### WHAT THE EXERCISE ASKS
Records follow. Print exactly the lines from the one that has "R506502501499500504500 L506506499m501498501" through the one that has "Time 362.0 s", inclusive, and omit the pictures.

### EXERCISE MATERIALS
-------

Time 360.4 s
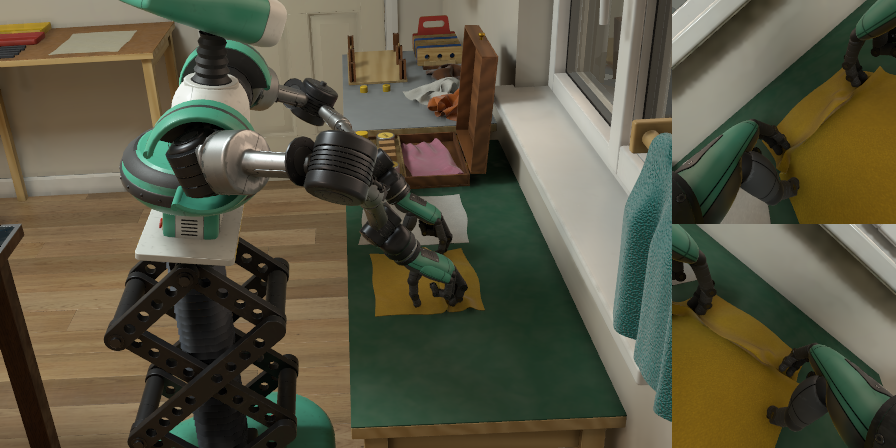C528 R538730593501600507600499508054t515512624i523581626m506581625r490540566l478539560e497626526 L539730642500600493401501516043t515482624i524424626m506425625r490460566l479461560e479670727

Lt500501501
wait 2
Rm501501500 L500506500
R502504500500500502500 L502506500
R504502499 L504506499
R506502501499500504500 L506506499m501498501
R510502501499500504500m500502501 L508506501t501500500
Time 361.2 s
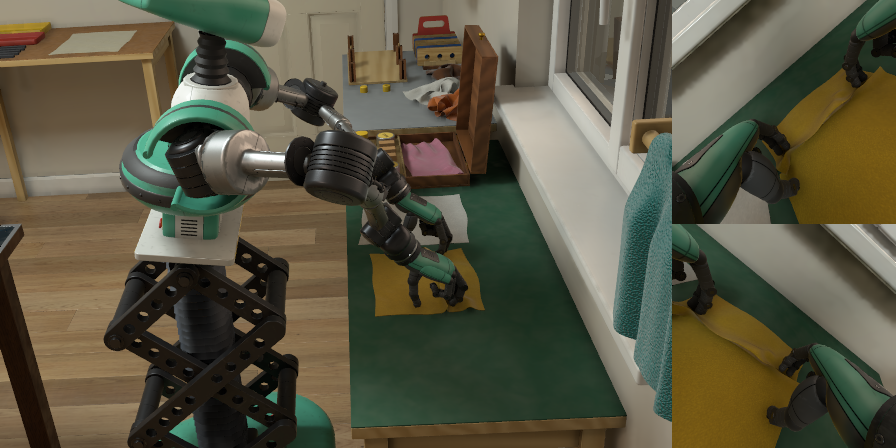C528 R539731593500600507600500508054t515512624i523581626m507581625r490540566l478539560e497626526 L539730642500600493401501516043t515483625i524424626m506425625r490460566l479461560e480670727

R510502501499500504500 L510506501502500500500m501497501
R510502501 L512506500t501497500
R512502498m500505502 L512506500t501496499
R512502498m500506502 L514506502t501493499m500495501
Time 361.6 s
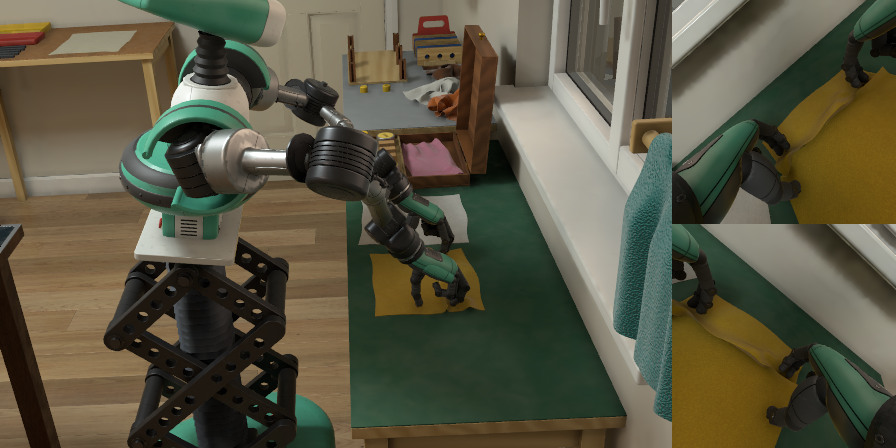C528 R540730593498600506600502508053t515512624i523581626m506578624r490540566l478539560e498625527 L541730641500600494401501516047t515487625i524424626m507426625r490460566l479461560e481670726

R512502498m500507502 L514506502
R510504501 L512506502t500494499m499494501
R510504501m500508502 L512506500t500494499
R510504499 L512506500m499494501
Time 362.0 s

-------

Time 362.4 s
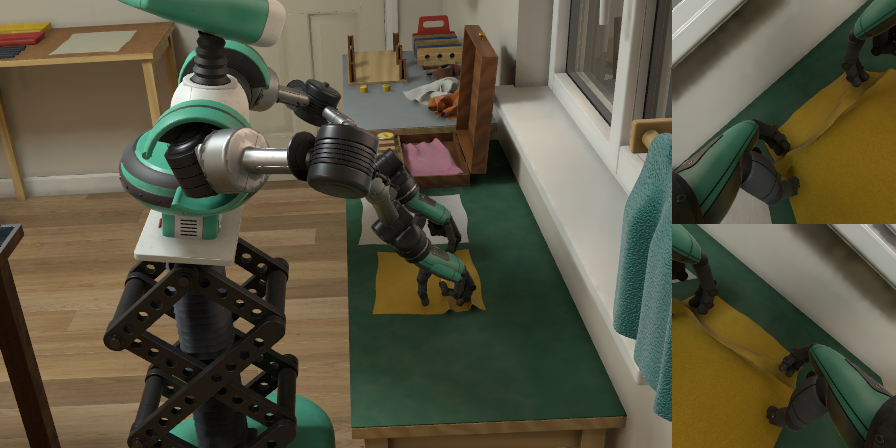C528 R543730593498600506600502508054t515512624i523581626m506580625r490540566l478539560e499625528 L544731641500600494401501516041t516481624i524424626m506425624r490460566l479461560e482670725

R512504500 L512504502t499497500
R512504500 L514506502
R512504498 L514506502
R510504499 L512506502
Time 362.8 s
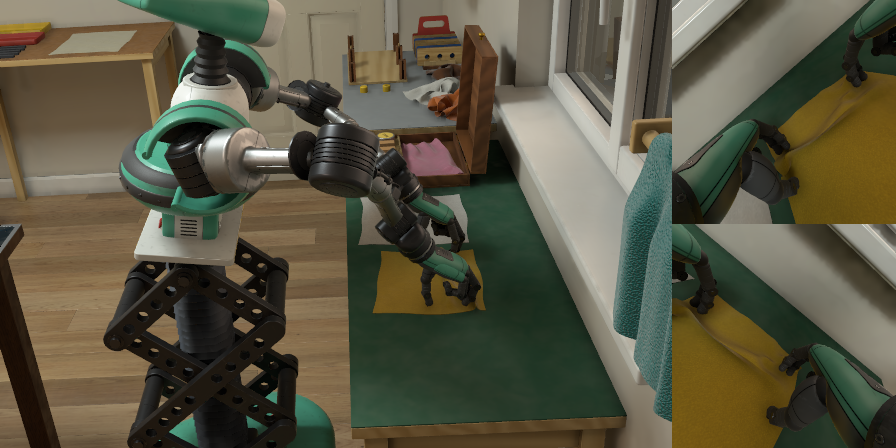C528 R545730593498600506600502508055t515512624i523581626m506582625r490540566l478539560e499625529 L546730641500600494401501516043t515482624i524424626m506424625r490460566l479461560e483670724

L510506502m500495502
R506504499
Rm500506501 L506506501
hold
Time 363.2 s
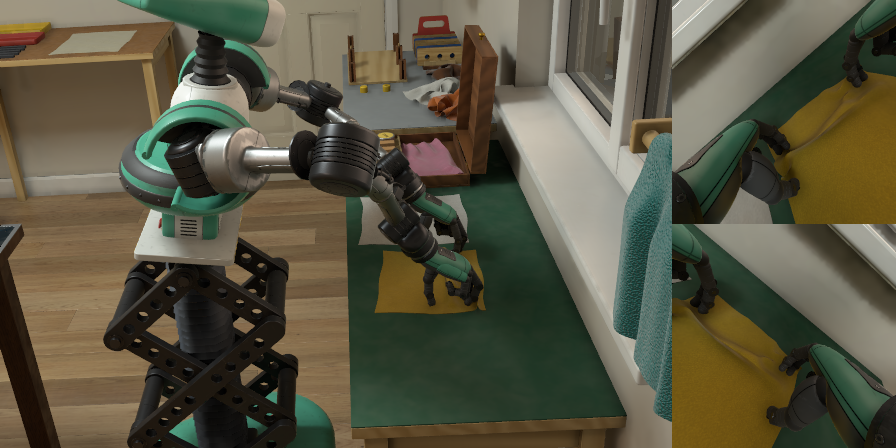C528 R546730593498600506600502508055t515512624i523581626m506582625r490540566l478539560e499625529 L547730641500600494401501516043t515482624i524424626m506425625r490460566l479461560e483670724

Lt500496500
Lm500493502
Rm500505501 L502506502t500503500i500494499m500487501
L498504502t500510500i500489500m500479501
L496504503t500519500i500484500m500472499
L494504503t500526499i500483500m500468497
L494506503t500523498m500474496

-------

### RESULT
R506502501499500504500 L506506499m501498501
R510502501499500504500m500502501 L508506501t501500500
Time 361.2 s
C528 R539731593500600507600500508054t515512624i523581626m507581625r490540566l478539560e497626526 L539730642500600493401501516043t515483625i524424626m506425625r490460566l479461560e480670727

R510502501499500504500 L510506501502500500500m501497501
R510502501 L512506500t501497500
R512502498m500505502 L512506500t501496499
R512502498m500506502 L514506502t501493499m500495501
Time 361.6 s
C528 R540730593498600506600502508053t515512624i523581626m506578624r490540566l478539560e498625527 L541730641500600494401501516047t515487625i524424626m507426625r490460566l479461560e481670726

R512502498m500507502 L514506502
R510504501 L512506502t500494499m499494501
R510504501m500508502 L512506500t500494499
R510504499 L512506500m499494501
Time 362.0 s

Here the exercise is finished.